Надо было обладать всей моей выдержкой, чтобы не ответить этому умнику: «Милостивый государь – вы со всеми ладите и ничего не стоите. Спешите скорее в ваш Петербург и постарайтесь держать при себе сколько-нибудь способных людей, которые могли бы не совсем скверно управлять от вашего имени вашей частью»… Слушать этих людей – берет только зло и досада… Мы, «бабы», по крайней мере не затемнены канцелярщиной, и мы видим дела яснее и проще… Я там же, на похоронах Каткова увидала, что здесь стало не с кем говорить, и уехала к моим заграничным друзьям. С теми я если и не могу соглашаться в их взглядах на значение и внутреннюю политику России, то у меня с ними есть другие пункты… И наконец, – просто они хорошо воспитаны, и я к ним привыкла, а у нас по всем теперешним седым головам прополз в свое время нигилизм, и нет ни на одного надежды… У молодежи – стерляжьи сапожки и такие же стерляжьи мордочки и сердца… Я ничего не жду и от молодежи… «Ее грядущее иль мрачно, иль темно…» Но вы мне бросили слово, оброненное вам очень простосердечной моей приятельницей о «первой даме», и у меня забилось, замерло и вновь забилось сердце…

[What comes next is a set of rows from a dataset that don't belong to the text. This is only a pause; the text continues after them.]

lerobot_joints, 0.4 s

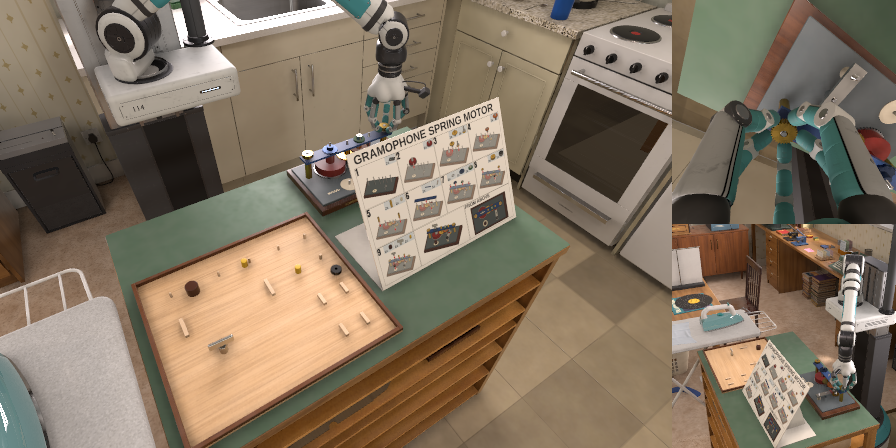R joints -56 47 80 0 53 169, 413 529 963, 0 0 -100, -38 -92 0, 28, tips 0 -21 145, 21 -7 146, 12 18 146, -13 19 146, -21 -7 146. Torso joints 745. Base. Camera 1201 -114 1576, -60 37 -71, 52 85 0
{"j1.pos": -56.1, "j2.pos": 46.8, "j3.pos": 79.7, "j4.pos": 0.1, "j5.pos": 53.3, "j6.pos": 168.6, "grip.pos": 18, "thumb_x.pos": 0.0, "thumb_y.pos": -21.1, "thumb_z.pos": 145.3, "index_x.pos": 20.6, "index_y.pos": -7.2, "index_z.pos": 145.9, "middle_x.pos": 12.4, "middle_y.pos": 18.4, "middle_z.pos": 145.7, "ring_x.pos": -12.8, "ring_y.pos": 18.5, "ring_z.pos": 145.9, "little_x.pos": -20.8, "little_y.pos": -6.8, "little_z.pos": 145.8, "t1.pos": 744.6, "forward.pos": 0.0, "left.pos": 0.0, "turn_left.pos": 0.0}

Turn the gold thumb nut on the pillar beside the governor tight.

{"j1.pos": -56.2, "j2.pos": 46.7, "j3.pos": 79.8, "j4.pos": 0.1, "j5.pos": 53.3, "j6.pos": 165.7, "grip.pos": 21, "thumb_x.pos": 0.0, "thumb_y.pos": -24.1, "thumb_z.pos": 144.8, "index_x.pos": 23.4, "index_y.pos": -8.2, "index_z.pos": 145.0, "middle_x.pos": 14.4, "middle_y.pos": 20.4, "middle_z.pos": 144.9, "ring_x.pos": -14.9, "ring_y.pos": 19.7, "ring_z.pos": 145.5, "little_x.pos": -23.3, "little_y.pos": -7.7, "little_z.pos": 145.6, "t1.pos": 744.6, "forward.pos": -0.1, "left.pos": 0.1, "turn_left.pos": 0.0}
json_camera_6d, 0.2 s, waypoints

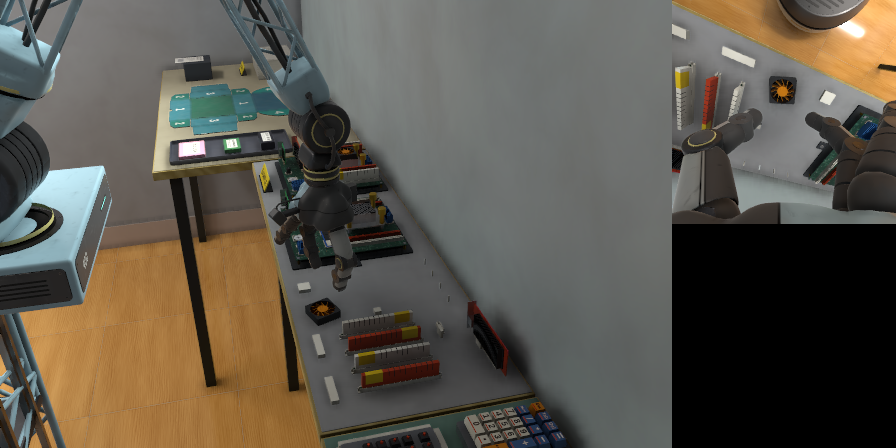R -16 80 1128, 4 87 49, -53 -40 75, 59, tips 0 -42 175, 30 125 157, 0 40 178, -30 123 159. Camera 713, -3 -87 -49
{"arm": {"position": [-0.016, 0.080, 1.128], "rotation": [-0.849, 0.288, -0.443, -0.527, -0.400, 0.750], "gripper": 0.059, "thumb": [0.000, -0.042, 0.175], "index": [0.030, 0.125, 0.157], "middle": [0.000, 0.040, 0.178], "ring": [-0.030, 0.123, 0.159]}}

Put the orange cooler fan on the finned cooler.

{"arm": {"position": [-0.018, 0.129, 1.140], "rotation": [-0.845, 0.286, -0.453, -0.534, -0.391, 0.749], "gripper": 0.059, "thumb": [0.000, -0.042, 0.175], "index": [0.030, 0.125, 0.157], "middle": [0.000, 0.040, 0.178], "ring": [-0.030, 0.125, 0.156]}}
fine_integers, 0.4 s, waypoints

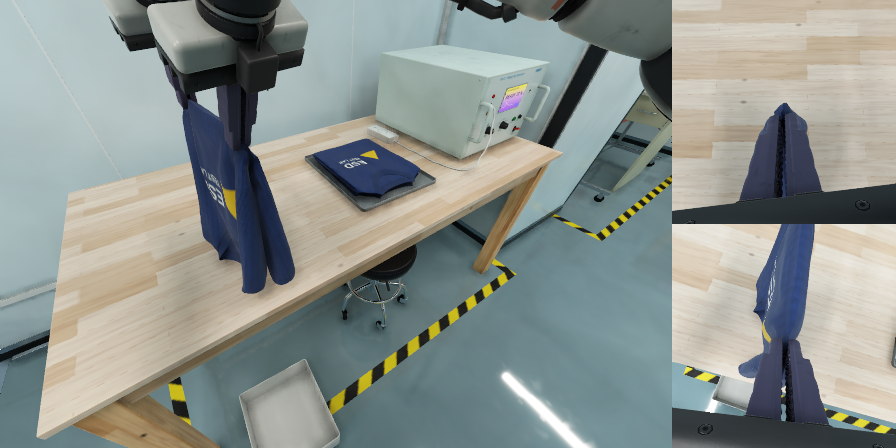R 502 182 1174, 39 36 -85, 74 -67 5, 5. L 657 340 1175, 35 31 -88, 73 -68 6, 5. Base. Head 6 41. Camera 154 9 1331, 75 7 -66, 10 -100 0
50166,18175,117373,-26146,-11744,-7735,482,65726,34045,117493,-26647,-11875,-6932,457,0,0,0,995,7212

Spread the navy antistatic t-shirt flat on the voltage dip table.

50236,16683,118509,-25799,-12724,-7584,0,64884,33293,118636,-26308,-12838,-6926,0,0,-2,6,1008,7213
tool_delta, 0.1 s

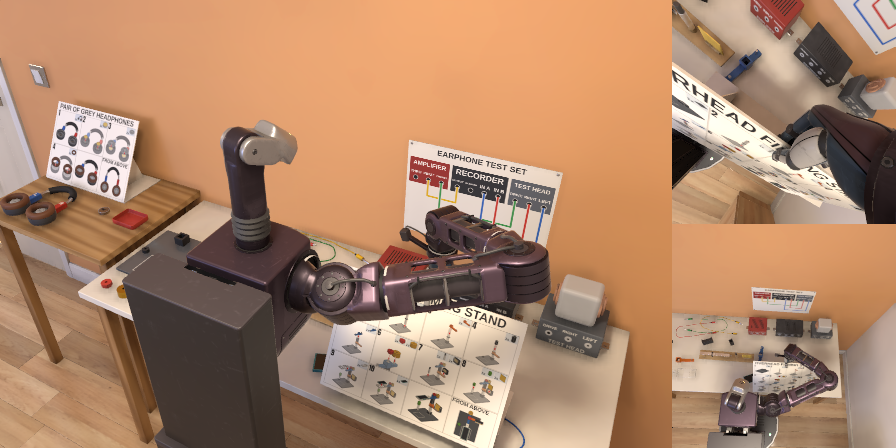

Жомини остановился и молвил в другом тоне:
– Я вдруг ее понял!.. Понял, и у меня тоже забилось, замерло и вновь забилось сердце.
X
Так, господа: я вам рассказываю теперь ужаснейшую вещь и говорю – как я был ею встревожен, а вы спокойны, и это значит, что вы не поняли, в чем заключался ужас того положения, которое начало образовываться и обозначаться, и я… не знаю… право, мне кажется, я хотел молиться и благодарить Бога за то, что Он привел меня сюда в этот роковой час, когда под буклями нашей Цибелы блеснула обрадовавшая ее мысль, от которой у меня зашевелились на голове все волосы! Я понял, что она облюбовала роль той стародавней старушки Зиновьевой и откроет состязательную игру на роли «первой дамы»… Я в ту же минуту представил себе все, как они ринутся в это состязание, – с таким азартом и до чего доведут свое усердие!